Max Bill versus Guy Debord et Asger Jorn
Max Bill, Pavillon suisse dans les Giardini, Venise;
Exposition Yves Netzhammer
«Max Bill connaissait les situationnistes. Asger Jorn, cofondateur de l’I.S. avec Debord, l’avait contacté en 1953, dans l’objectif d’une éventuelle collaboration justement sur l’idée du nouveau Bauhaus d’Ulm, mais ils se sont plutôt mal entendus… il existe une série de textes très intéressants sur ce débat de l’époque, développé notamment lors de la Triennale de Milan. Résultat, Jorn et ses amis, ont fondé le Mouvement International pour un Bauhaus Imaginiste, contre le bauhaus de Bill…» nous a dit Vanessa Theodoropoulou.

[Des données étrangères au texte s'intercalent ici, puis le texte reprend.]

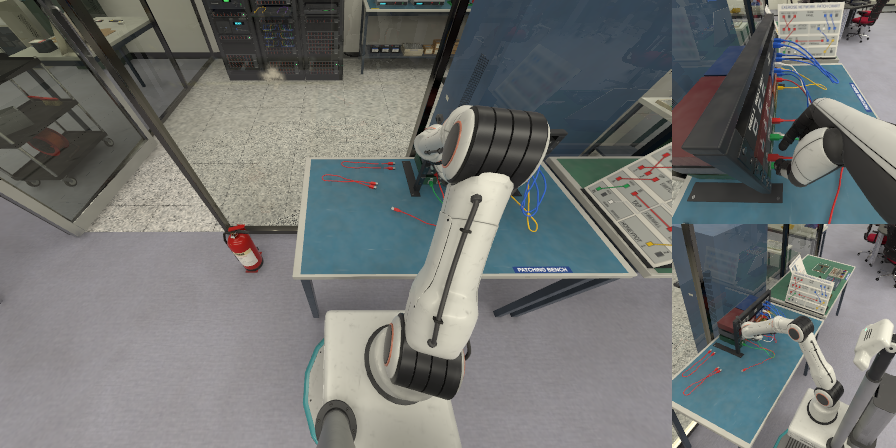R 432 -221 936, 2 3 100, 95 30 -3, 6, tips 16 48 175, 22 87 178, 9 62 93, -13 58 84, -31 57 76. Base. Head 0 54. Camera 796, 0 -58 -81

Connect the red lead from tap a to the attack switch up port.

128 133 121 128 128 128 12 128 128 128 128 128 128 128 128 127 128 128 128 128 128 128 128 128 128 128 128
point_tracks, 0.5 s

Mirella Bandini, dans son article «L’architecture contemporaine et la configuration urbaine situationniste de Debord, Constant et Jorn. Les prémices utopiques de Breton et Isou» in Le Mythe de la ville situationniste, edizioni Peccolo Livorno, 2008, focalise justement sur l’architecture et fait une rapide généalogie du situationnisme dans cette optique, pour conclure sur des propositions architecturales actuelles qui relèveraient des idées du situationnisme, «Rem Koolhas, Frank Gehry, Jean Nouvel, Zaha Hadid, Massimiliano Fuksas, Shigeru Ban et Toyo Ito» : «Désormais, [dit-elle], des bâtiments aux formes résolument libres circulent dans l’espace et se métamorphosent au gré de la lumière grâce à l’utilisation de nouveaux matériaux, offrant ainsi des possibilités intrinsèques de variabilité et de transformation de l’habitat. L’importance de ces résolutions ont lentement mûri à partir des années cinquante, période durant laquelle elles ont été élaborées et propagées théoriquement par l’Internationale situationniste (1957-1962) à travers les thèses de l’Urbanisme Unitaire, conjointement débattues par Guy Debord, Constant et Asger Jorn, ainsi que par le mouvement lettriste d’Isidore Isou. Pendant cette phase, le phénomène urbain fut envisagé de manière polémique, notamment en réaction contre les thèses de l’architecture fonctionnaliste et de l’Industrial Design défendues à Ulm par Max Bill.»
«Pour les Lettristes comme pour les Situationnistes, la nouvelle structure urbaine implique l’artiste qui deviendra bâtisseur d’une «nouvelles architecture pour la vie» et où «la libération d’un instinct de construction actuellement refoulé chez tous ne peut aller sans les autres aspects de la conquête d’une vie authentique.» Le slogan situationniste ainsi que lettriste: « habiter, c’est être partout chez soi » a été repris [...] par le nomadisme hippy [...]. Dans le Rapport de 1957, qui précède la fondation de l’I.S., Debord affirme que « notre idée centrale est celle de la construction de situations », c’est-à-dire d’ambiances collectives momentanées de la vie où l’architecture prendra comme matière des situations émouvantes, plus que des formes émouvantes. [...] En 1965, déjà, dans le cadre du Laboratoire Expérimental d’Alba, Constant avait conçu un Campement pour les Gitans prévoyant des séparations mobiles réunies sous une une unique couverture et adaptables aux variations du nombre d’individus abrités. [...] Shigeru Ban [...] conçoit des édifices constitués de gigantesques tuyaux de carton, qui tels des bambous, se transforment en façades, en toitures, puis en maisons, en églises. Entièrement fabriquées en papier recyclé, ces bâtiments sont rendus imperméables par des vernis et des colles de la dernière génération.» [On est dans le contexte actuel des camps de réfugiés mondialisés fuyant les désastres climatiques et les guerres où l'extrême simplicité d'architecture minimale recourt à la plus haute technologie, une forme de fonctionnalisme décriée par les Situationnistes [...]
«Pour [Alain de Botton, auteur suisse du livre Architecture et Bonheur, 2006, évoquant les citées de banlieue déprimantes], exercer la profession d’architecte ressemble à celle du médecin ou du pilote d’avion, leur impact est absolument décisif sur la vie d’autrui.»
Curieusement, les idées de Max Bill, suisse aussi, telles qu’on les retrouve exposées dans le DVD Max Bill, un regard absolu, un film de Erich Schmid, ressortissent de cette attitude empathique à l’égard ds personnes ordinaires vivant en ville et dans ses bâtiments collectifs, le pavillon suisse des Giardini à Venise, le théâtre de Vidy à Lausanne, l’antilabyrinthe dans une rue de Zurich. C’est aussi une figure de l’artiste politique assez exemplaire. Max Bill est aussi une référence avec Lohse, pour la scène contemporaine artistique romande et au-delà d’Armleder, des peintres abstraits néo-géo actuels.